The `dtype` parameter of the `get_df` function allows specifying the desired data types.

```python
>>> df = get_df(
... table="players",
... keys=keys(player_id=["player_two", "player_four"]),
... dtype={
... "bonus_points": "Int8",
... "last_play": "datetime64[ns, UTC]",
... "play_time": "timedelta64[ns]" # See note below.
... }
... )
>>> df.info()

RangeIndex: 2 entries, 0 to 1
Data columns (total 5 columns):
# Column Non-Null Count Dtype
--- ------ -------------- -----
0 bonus_points 1 non-null Int8
1 player_id 2 non-null object
2 last_play 2 non-null datetime64[ns, UTC]
3 rating 2 non-null float64
4 play_time 2 non-null timedelta64[ns]
dtypes: Int8(1), datetime64[ns, UTC](1), float64(1), object(1), timedelta64[ns](1)
memory usage: 196.0+ bytes
```

**Note**: Due to a known bug in pandas versions < 1.5, timedelta strings cannot be converted back to Timedelta type via this parameter (ref. https://github.com/pandas-dev/pandas/issues/38509).

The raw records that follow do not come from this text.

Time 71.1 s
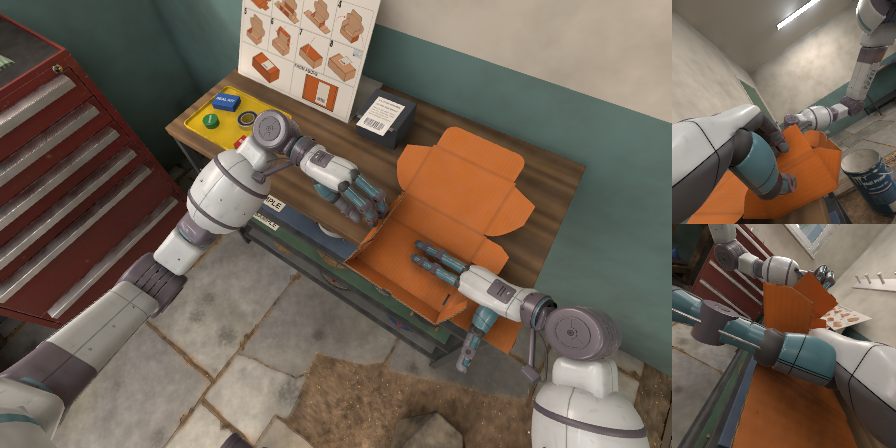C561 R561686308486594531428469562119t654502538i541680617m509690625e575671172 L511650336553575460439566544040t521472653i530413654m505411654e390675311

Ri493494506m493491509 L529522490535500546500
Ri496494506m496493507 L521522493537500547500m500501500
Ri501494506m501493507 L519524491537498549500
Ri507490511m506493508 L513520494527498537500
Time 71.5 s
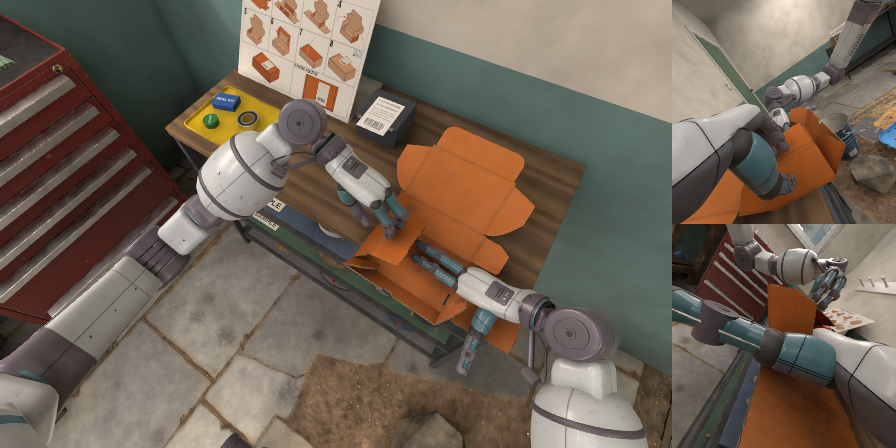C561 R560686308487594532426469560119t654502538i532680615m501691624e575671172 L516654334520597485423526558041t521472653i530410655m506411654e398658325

If using pandas < 1.5, use the pandas.to_timedelta function instead:

```python
>>> df.play_time = pd.to_timedelta(df.play_time)
>>> df.info()

RangeIndex: 2 entries, 0 to 1
Data columns (total 5 columns):
# Column Non-Null Count Dtype
--- ------ -------------- -----
0 bonus_points 1 non-null Int8
1 player_id 2 non-null object
2 last_play 2 non-null datetime64[ns, UTC]
3 rating 2 non-null float64
4 play_time 2 non-null timedelta64[ns]
dtypes: Int8(1), datetime64[ns, UTC](1), float64(1), object(1), timedelta64[ns](1)
memory usage: 196.0+ bytes
```

Omitting the `keys` parameter performs a scan of the table and returns all the items.

```python
>>> df = get_df(table="players")
>>> print(df)

bonus_points player_id last_play rating play_time
0 4.0 player_three 2021-01-21 10:22:43 2.5 1 days 14:01:19
1 NaN player_four 2021-01-22 13:51:12 4.8 0 days 03:45:49
2 3.0 player_one 2021-01-18 22:47:23 4.3 2 days 17:41:55
3 1.0 player_two 2021-01-19 19:07:54 3.8 0 days 22:07:34
```

## License

Released under the terms of the [MIT License](LICENSE).